Il ne faut pas nourrir d’attentes. Celles-ci sont utiles avant la retraite mais deviennent un empêchement pendant la méditation. C’est une forme subtile de désir, lequel, dans le bouddhisme, est réputé produire des effets néfastes. Il ne faut même pas attendre la concentration. Il ne faut pas voir les objets comme des ennemis ou des intrus, seulement les accepter. Il ne faut pas être tendu ou anxieux s’il n’y a pas de résultats.

Après l’assise, être attentif à toute la transition jusqu’à la piste de marche pour ne pas perdre la concentration. Faire des allers retours sur la piste et porter l’attention aux pieds. Lorsque le poids du corps passe sur l’autre pied, on peut observer l’ensemble du corps. La marche est l’occasion de ressentir les éléments : légèreté, lourdeur, tension, etc. Au bout de la piste, tourner lentement, contrôler le regard. Nous ne sommes pas obligés d’aller lentement au début. Quand l’esprit cesse de s’envoler, on va voir de plus en plus d’objets et ralentir naturellement. Il faut agir comme un malade qui va tout doucement, comme un aveugle et un sourd. Il ne faut pas s’intéresser au contenu aussi intriguant soit-il.

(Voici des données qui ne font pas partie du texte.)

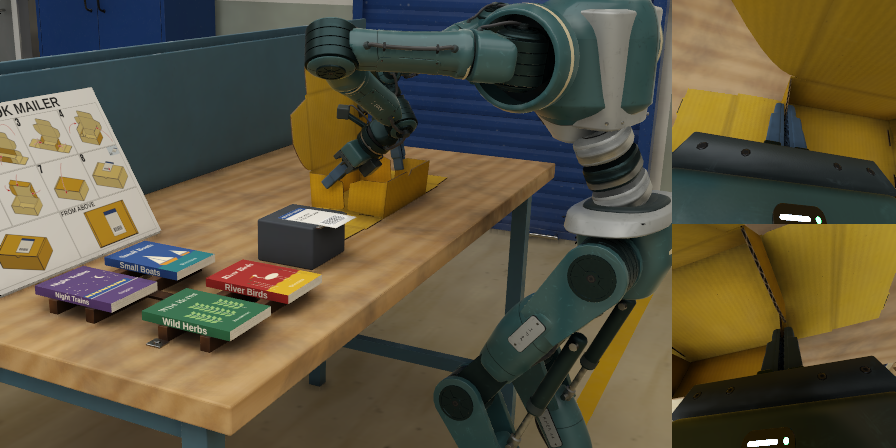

Il faut maintenir la continuité de l’attention pendant les activités générales, quand on entre ou sort, ouvre une porte, met ses chaussures, quand on mange, boit, fait la vaisselle, va à la salle de bain, etc. C’est à la fois pour ne pas perdre l’attention et parce que leur observation peut être très intéressante. Il y a en effet beaucoup de processus et de transitions dont nous n’avons d’habitude pas conscience : voir la nourriture, la prendre, l’amener à la bouche, toucher les lèvres, mâcher, avaler, goûter, etc. Il faut rester attentif à toutes les activités avant d’aller dormir et observer l’abdomen une fois allongé. Il faut essayer de capter le moment du réveil. Il faut éviter de parler et de rien faire qui puisse déconcentrer les autres yogis. En temps voulu, nous pénétrerons la véritable nature des phénomènes.